Last week, members of a Hindu outfit, ‘Seva Senai’, based in northern Sri Lanka, staged a protest in Jaffna, calling for a ban on cow slaughter and the sale of beef in the town of Chavakachcheri.
“This is the land of Hindus and Buddhists. We worship the cow. Our tradition must be respected,” they demanded, days before Ramzan began.
In essence, they were a group of Tamil Hindus, who were asking fellow minorities, Tamil-speaking Muslims, to adhere to Hindu “tradition”.
When the organisation was founded less than two years ago to “prevent religious conversion and counter Muslim and Christian domination” in the island’s north and east, many saw it as a “fringe group” that did not merit attention. However, its recent campaign — including a petition to the urban council to ban cow slaughter in the area — showed it has since won some sympathisers.
Further, their message reflected the religious biases within the Tamil society that have grown more apparent after the war ended in 2009. A similar anti-minority sentiment emerged during the February local authority elections when some Tamil political groups and media houses resisted Jaffna Mayor Emmanuel Arnold being chosen for the post, citing “Christian domination” of Tamil politics.
The anti-beef campaigners in the Tamil-majority north have some ready allies in the south, especially among Sinhala-Buddhist forces. In Dehiwala, a suburb of Colombo where many Muslims reside, a cow vigilante organisation has put up a giant hoarding with an image of Shiva sitting on a bull. In bold Sinhala letters it reads, “God bless those of you who don’t eat beef.” More recently, a Sinhala newspaper reported the ban on beef sale in parts of the southern town of Embilipitiya, at the request of a Buddhist monk.

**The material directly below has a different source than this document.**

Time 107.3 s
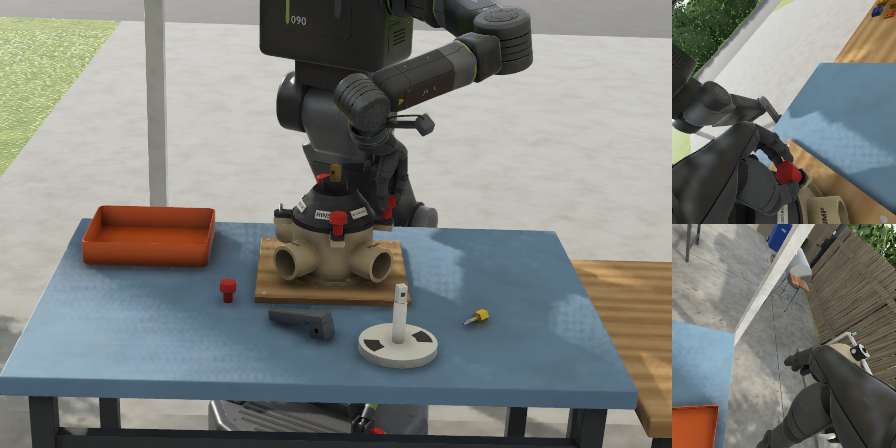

These developments cannot be seen isolated from the surge in anti-Muslim attacks in Sri Lanka’s Sinhala-majority south since 2012, prompting many to wonder if the minority community, which makes about 10% of the country’ population, had become a new target after the end of the civil war. In the eastern province that is home to a sizeable Muslim community, Muslim women’s attire has become a major talking point for Tamils.
Shocking call
In an island whose cuisine has fans world over — especially its exotic sea food and meat dishes — a call to ban beef sounds shocking to many locals. All the same, resistance to such protests has been limited to social media forums.
Some Tamil civil society activists issued a statement condemning the “communally divisive” protest in Jaffna last week, and even hinted at influence of a “neighbouring country”, but the political leadership is yet to challenge what anti-beef campaigners questionably term “our culture and tradition”.
The Sinhala polity has seldom challenged the influential Buddhist clergy, including hardliners, who are said to be driving these campaigns. In fact, the politicians’ now-familiar silence remains at the heart of the spate of anti-Muslim attacks witnessed in the last few years, most recently in Kandy in February.
On the other hand, the Tamil leadership — within the ambit of their predominantly nationalist politics — is yet to take a stance on religious or caste divisions within society. As Tamil leaders push for a political solution to the national question, progressives worry that the leaders’ silence on growing religious intolerance and discrimination within the community might prove dangerous.